Sunday, 8 July 2012

8th July 1812: A spy sent from Manchester is 'twisted-in' by an old man at Halifax

John McDonald and John Gossling were two assistant constables in Manchester. They had both been sent into West Yorkshire by the Manchester Deputy Constable, Joseph Nadin, with a view to infiltrate clandestine workers' organisations.

The spies arrived in Halifax at noon on Wednesday 8th July 1812 and headed straight for the first public house they could find, the Crispin Inn. After ordering and eating a meal, they left to find somewhere to stay, and having done so, returned in an hour or two. Before long, they were talking to locals, and were soon in conversation with a man called Charles Milnes. They talked generally about the state of the country, and Milnes began to open up about who he knew and what he had been up to; that he had stolen 60 rounds of ball cartridges from a soldier in the Cumberland Militia, but had been found out and had fled when the military searched him and tried to take him before an official. He subsequently hid out on Dean Moor for 3 weeks. He also told them he knew the two men killed at Rawfolds very well, and also another Luddite who had acted as an officer in the attack on the mill. Having gained Milnes confidence, McDonald tried to engage him in talk about how to become involved with the Luddites. Milnes made it clear that before conversation on that subject could go further, he would have to be twisted-in.

After a further discussion, McDonald agreed to the proposal. McDonald later swore that Milnes said "I will take you to a man who has been in the business nearly twenty years, and he will do it for you tonight".

Leaving Gosling behind, the two men made their way to the home of an elderly hatter called John Baines.  Milnes said to Baines "I have brought a friend here; he is a stranger, but he is a very good fellow, and he wishes to be a brother." McDonald noticed that Milnes had raised his voice slightly, and Baines had cupped his ear - the old man was hard of hearing.

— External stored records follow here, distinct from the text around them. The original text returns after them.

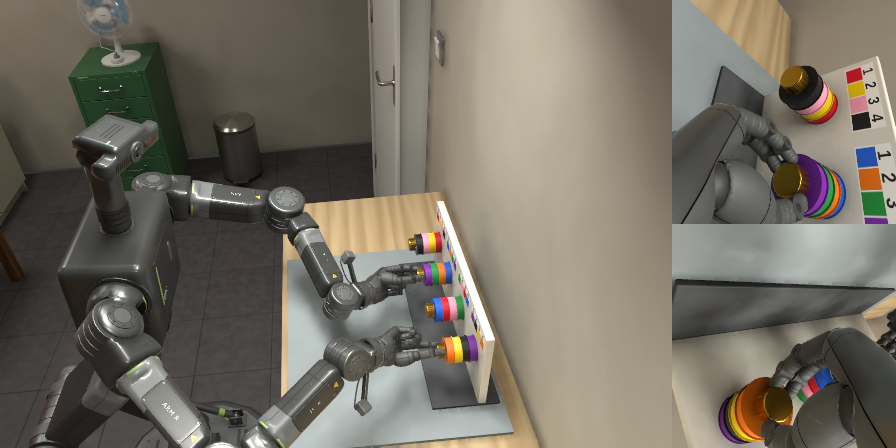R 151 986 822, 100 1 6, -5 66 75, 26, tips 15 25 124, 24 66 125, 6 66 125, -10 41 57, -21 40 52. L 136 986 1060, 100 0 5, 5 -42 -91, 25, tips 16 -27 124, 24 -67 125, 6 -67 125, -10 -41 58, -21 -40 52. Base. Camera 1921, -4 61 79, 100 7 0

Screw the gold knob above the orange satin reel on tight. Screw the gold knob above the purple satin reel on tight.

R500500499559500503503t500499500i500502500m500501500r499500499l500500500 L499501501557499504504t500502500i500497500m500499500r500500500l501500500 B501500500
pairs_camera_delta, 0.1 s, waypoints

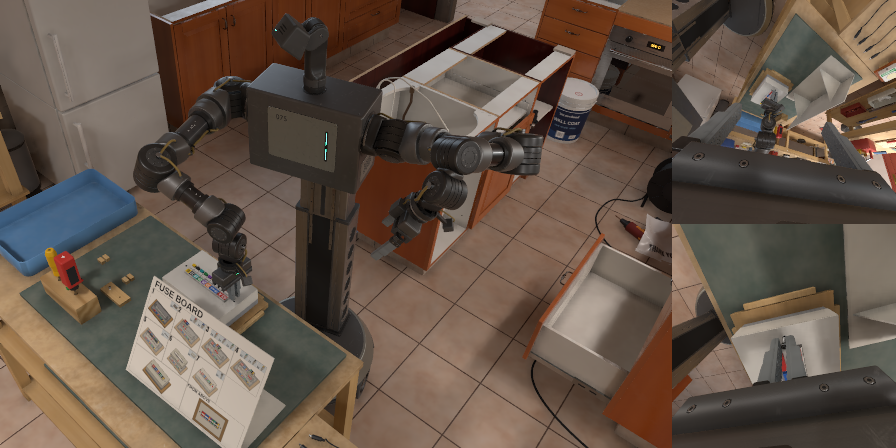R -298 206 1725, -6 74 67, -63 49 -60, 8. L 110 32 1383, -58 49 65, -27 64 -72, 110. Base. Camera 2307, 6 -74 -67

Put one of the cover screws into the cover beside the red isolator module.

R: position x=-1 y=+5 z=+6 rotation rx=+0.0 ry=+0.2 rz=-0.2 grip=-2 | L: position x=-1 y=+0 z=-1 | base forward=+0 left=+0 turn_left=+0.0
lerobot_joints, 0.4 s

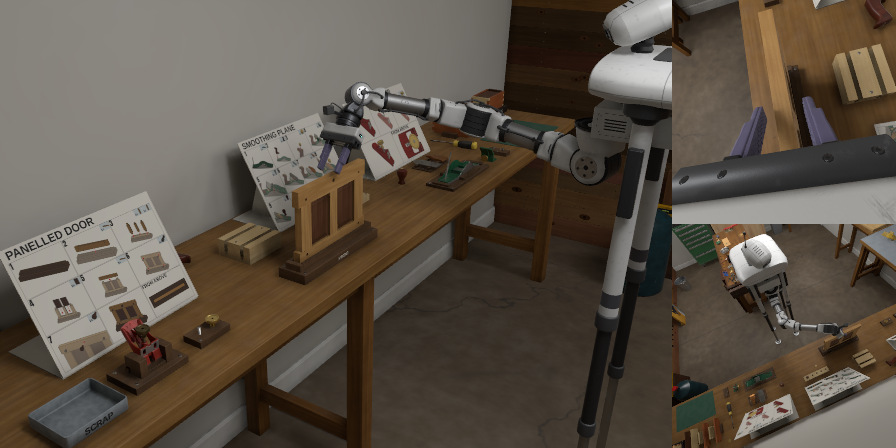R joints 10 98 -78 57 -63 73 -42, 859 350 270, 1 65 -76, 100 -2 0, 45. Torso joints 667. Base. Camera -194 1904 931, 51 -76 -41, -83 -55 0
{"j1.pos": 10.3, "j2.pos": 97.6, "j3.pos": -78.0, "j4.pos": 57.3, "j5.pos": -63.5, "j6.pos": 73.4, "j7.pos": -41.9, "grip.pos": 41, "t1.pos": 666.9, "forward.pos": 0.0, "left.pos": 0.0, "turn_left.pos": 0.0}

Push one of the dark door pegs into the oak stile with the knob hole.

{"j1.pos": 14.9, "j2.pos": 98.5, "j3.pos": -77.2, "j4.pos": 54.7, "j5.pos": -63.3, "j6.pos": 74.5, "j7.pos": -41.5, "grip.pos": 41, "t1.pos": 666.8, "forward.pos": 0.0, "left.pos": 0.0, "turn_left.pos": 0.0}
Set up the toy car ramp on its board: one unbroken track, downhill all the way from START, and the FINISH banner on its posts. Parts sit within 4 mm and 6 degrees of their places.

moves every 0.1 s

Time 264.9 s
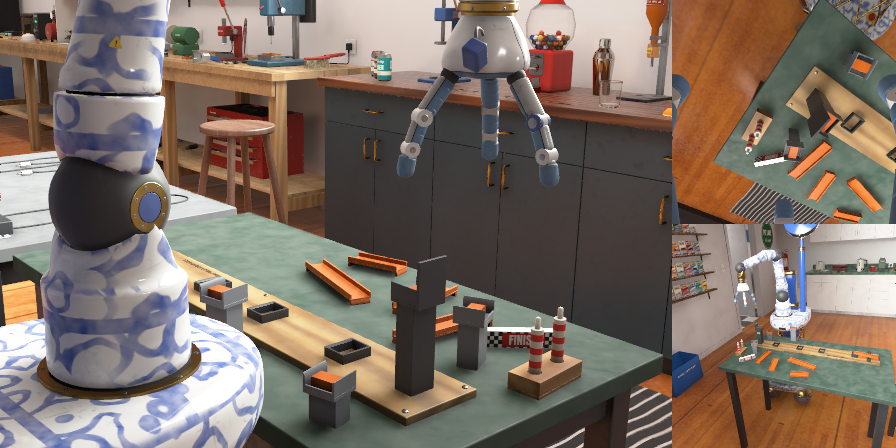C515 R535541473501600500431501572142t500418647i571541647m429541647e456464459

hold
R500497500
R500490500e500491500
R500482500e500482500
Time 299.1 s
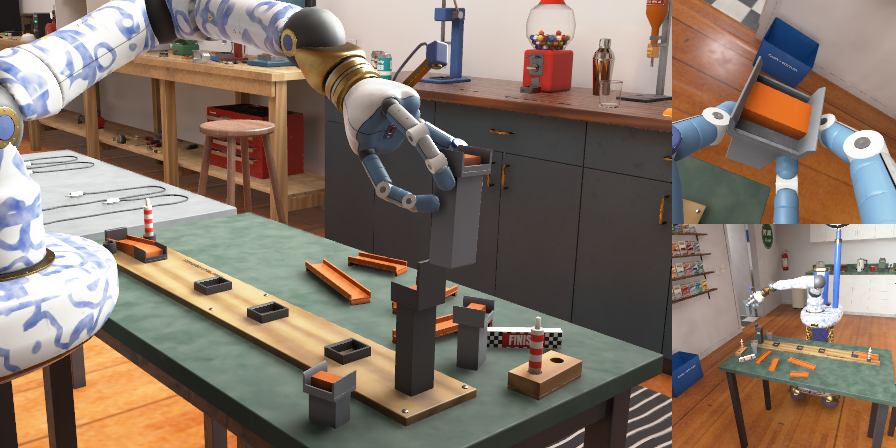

"Then we must be handy," said Baines "for we shall have the watch and ward here soon; some of my neighbours have laid an information, and they are often searching my house."

McDonald looked around - 4 others were present, including a young boy, evidently the old man's son. They all sat down together and began to talk. Baines repeated his concerns about the Watch and Ward - McDonald said "I will go as soon as I have done."

The old man then produced a small book, which McDonald assumed was a bible, and bade them all to stand up. Baines' youngest son, the boy who was present & called Zachariah, stood with his back to the door of the house.

The old man Baines said "take the book" and held it out to McDonald, who complied. Baines asked him his name - McDonald lied and said "John Smith", and Baines said "John Smith, say after me;" and Baines administered the oath. Afterwards, Baines urged McDonald to kiss the book, and he complied.

McDonald offered to buy everyone a drink, but the old man Baines declined, owing to the Watch & Ward. Leaving Zachariah with his father, McDonald went out with the others present, they being the old man's other son, John Baines junior, William Blakeborough, George Duckworth, and Milnes. They headed back to the Crispin Inn, with Duckworth deciding to go home before they went in.

In the pub and in the presence of his three new contacts, the spy McDonald boasted openly to the other spy Gossling that he had got himself twisted-in, and Milnes told Gossling he had introduced him. The five men drank and talked more, before they all left the Crispin Inn between 12.00 - 1.00 a.m., with the three Halifax locals walking the spies to their lodgings, none the wiser about their new friend's real identities and intentions.

This is from Howell (1823, pp.1074-1092).